Mr. Adamson afterwards proceeded to relate the circumstances connected with the cavern. Many superstitious notions, it seems, and much tendency to give credit to tales of supernatural mystery had been brought from Europe by several of the original settlers, trained as they had been in the then prevailing credulity, and many of them tinctured with fanaticism. It is not to be wondered therefore, that, ignorant as they were of physical phenomena, several should have given more or less credit to the reports of the natives respecting evil demons dwelling in these caverns; the dangerous nature of themhaving been proved in some instances by fatal experience.
The employment of one of them for the purpose of an ordeal originated long after. “It ought in the first place to be acknowledged,” said Mr. Adamson, “that the barbarian institution of duels did exist among us, though now long since exploded.”

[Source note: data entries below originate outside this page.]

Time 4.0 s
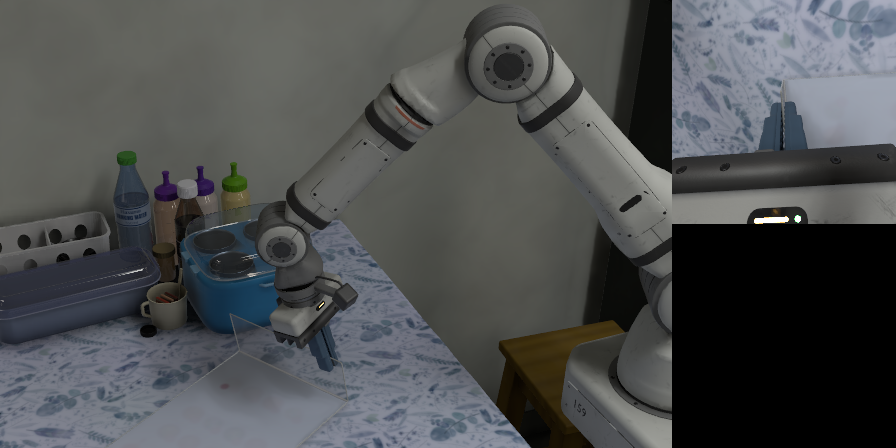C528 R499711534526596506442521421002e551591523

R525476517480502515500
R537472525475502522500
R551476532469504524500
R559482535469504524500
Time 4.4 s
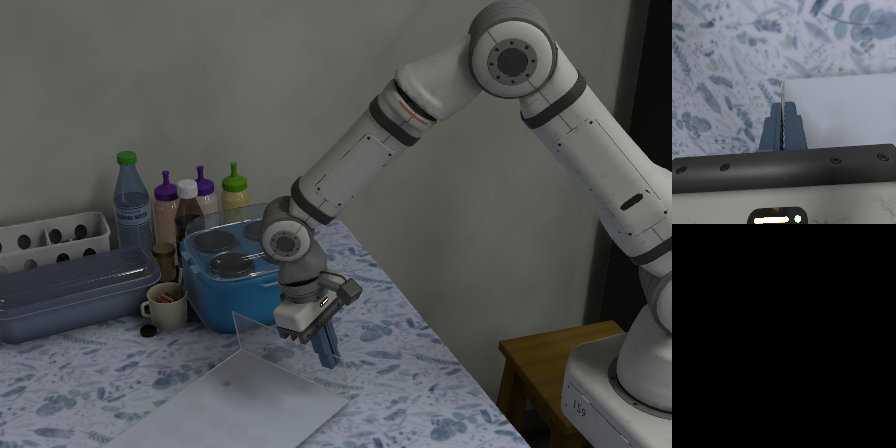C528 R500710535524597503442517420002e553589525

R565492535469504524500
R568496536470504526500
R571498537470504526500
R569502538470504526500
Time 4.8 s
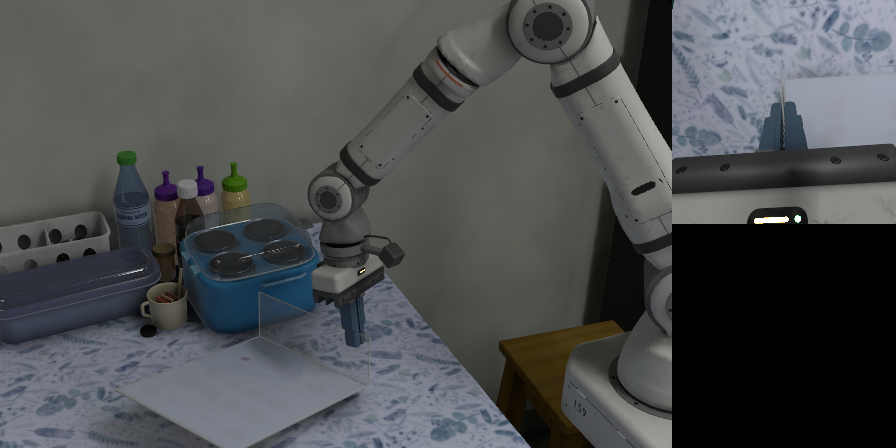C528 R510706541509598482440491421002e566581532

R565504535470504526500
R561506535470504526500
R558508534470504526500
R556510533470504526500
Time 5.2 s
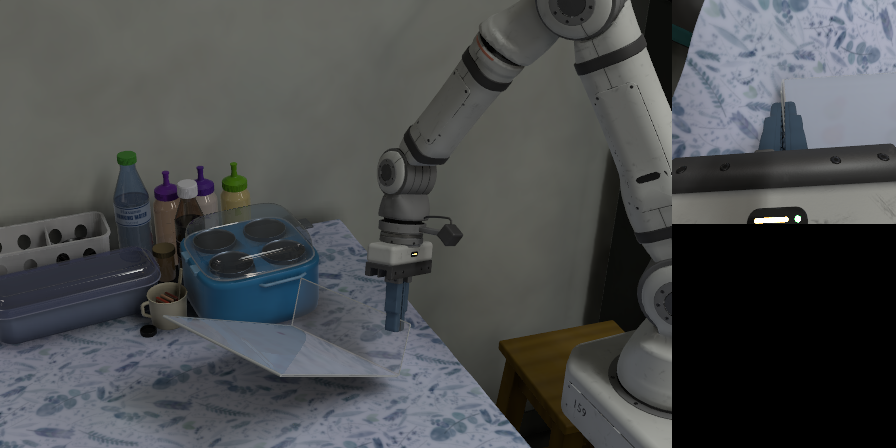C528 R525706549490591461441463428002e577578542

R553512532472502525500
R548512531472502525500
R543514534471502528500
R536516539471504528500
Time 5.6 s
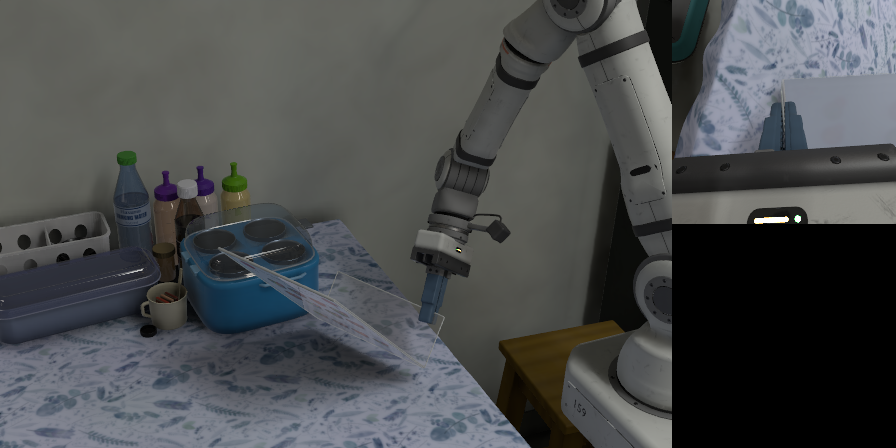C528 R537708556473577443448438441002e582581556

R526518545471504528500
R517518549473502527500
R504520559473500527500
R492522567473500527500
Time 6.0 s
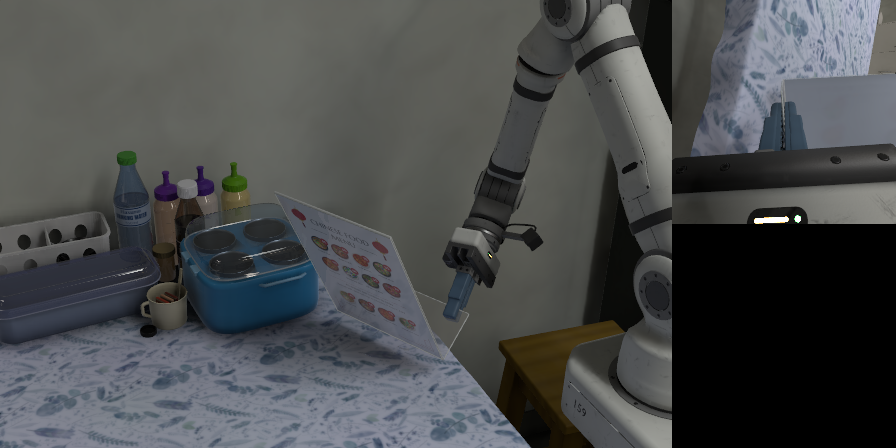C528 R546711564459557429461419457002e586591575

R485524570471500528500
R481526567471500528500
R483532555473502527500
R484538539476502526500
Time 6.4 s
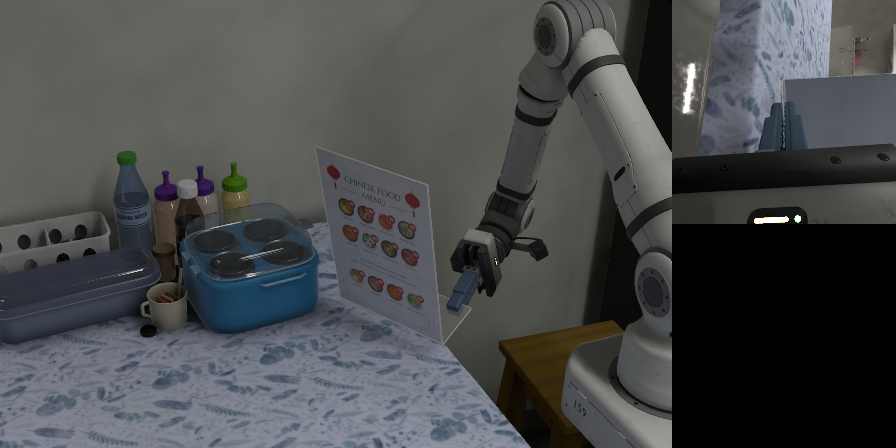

They were not of common occurrence; but he added that his father distinctly remembered as a boy the final abolition of the practice, in the manner about to be related. The duel was regarded—and such is well known to have been its original design—as a kind of ordeal, as a solemn appeal to Heaven, which it was supposed would not fail to interfere in support of the rightful combatant.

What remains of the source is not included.